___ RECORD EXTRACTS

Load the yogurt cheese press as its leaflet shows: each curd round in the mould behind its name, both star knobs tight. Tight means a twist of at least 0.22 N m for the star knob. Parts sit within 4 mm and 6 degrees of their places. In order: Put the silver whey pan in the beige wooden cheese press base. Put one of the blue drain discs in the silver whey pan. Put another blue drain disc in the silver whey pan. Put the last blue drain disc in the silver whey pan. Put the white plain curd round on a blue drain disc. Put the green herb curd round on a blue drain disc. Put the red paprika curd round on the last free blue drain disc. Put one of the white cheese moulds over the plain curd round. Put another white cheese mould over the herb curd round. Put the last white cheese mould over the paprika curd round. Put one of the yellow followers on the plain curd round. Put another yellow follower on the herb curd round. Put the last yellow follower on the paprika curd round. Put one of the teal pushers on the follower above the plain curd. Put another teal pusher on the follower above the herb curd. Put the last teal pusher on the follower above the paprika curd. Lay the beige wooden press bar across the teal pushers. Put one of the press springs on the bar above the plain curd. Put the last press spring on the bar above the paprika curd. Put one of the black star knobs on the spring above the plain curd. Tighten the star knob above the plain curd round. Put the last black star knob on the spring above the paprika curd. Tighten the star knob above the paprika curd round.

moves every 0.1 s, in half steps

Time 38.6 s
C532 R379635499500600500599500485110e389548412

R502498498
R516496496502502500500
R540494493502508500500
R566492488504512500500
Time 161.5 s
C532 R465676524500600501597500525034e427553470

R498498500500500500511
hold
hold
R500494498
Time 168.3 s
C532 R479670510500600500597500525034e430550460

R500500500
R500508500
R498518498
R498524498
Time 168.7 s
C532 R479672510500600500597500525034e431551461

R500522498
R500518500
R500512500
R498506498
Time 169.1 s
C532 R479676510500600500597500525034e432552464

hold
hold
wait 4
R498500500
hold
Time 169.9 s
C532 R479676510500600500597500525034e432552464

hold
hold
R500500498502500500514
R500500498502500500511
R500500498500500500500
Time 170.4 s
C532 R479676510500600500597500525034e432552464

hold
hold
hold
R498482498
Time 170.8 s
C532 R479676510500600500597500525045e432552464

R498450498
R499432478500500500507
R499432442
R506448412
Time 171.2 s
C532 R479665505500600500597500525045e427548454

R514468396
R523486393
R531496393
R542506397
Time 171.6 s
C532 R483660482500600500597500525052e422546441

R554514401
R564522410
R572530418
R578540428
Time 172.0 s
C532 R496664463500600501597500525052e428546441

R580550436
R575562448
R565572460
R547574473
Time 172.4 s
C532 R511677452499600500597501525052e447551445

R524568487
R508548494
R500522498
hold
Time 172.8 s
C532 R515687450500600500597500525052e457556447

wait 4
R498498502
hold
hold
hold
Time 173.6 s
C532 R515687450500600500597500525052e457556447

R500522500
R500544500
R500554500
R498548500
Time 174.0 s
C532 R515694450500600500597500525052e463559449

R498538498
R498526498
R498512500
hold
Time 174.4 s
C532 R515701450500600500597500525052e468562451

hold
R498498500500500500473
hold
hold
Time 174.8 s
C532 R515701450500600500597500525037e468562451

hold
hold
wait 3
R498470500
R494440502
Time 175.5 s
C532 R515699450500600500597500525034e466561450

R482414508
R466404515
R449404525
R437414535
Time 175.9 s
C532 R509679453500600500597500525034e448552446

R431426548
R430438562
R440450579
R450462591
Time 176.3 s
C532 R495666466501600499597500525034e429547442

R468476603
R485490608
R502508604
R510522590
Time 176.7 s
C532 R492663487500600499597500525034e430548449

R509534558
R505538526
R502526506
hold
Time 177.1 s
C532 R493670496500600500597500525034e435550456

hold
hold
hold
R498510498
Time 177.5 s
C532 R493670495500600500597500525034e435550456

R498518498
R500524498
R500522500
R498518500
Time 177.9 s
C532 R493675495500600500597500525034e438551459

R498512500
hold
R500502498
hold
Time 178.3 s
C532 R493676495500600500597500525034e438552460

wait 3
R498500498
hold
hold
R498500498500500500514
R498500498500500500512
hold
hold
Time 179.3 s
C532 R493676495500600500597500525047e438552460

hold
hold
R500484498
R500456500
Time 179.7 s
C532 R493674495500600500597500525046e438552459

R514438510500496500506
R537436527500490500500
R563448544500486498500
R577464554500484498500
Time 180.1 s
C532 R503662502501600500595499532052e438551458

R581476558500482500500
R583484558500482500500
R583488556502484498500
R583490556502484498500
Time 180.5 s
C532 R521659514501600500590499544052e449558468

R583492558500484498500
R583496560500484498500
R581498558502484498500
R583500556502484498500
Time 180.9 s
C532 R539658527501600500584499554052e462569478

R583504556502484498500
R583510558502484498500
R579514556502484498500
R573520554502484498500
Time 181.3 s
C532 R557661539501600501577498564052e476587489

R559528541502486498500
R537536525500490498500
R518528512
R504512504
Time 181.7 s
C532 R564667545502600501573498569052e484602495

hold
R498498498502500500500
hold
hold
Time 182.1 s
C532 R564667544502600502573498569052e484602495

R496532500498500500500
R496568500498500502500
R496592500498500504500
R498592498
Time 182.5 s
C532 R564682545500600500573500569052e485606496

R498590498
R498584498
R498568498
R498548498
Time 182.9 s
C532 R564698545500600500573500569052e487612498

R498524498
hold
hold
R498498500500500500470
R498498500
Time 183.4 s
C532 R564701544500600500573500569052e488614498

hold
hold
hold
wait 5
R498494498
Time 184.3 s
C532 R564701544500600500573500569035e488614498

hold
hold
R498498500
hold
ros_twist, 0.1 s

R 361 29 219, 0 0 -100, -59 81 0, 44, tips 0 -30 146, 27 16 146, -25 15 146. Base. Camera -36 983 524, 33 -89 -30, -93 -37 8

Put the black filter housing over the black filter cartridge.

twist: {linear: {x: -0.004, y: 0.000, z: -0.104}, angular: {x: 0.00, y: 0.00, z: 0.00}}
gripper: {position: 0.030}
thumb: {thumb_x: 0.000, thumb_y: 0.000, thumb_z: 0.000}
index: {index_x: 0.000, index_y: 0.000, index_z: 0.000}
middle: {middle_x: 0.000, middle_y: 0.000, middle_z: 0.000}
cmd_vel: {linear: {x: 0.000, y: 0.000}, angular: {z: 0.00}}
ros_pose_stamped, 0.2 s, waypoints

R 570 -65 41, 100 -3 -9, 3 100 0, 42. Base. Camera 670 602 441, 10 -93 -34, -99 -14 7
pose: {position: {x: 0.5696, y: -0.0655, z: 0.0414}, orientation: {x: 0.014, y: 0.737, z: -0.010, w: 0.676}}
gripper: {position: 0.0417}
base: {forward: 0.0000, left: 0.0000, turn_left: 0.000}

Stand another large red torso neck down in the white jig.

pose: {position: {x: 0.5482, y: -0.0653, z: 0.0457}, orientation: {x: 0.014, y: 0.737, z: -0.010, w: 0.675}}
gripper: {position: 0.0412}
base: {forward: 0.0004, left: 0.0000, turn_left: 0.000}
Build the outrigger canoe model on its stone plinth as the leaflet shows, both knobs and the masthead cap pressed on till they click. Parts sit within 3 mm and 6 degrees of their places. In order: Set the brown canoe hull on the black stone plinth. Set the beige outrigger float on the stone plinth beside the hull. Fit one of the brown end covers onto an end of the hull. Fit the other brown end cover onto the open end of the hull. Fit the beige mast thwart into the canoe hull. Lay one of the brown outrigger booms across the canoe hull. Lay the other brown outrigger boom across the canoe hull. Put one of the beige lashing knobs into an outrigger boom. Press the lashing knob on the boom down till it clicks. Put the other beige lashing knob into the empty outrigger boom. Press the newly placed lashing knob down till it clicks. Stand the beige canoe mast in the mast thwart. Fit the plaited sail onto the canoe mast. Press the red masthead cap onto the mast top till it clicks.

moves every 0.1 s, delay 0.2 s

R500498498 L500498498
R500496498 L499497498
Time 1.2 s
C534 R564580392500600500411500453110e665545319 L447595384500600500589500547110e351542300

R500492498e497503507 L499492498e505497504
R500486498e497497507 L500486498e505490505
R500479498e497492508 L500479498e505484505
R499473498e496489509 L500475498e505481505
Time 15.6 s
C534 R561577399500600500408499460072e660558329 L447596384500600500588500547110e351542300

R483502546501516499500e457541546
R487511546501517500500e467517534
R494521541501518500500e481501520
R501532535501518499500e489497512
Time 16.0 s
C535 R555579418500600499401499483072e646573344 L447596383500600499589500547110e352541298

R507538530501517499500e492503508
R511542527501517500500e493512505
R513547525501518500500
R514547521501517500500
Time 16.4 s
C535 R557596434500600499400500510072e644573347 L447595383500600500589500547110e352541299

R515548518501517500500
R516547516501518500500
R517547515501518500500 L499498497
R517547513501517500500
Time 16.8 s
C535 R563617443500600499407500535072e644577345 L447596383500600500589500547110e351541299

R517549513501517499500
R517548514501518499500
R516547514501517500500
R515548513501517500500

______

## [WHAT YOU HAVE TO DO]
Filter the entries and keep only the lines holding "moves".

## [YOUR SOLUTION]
moves every 0.1 s, in half steps
moves every 0.1 s, delay 0.2 s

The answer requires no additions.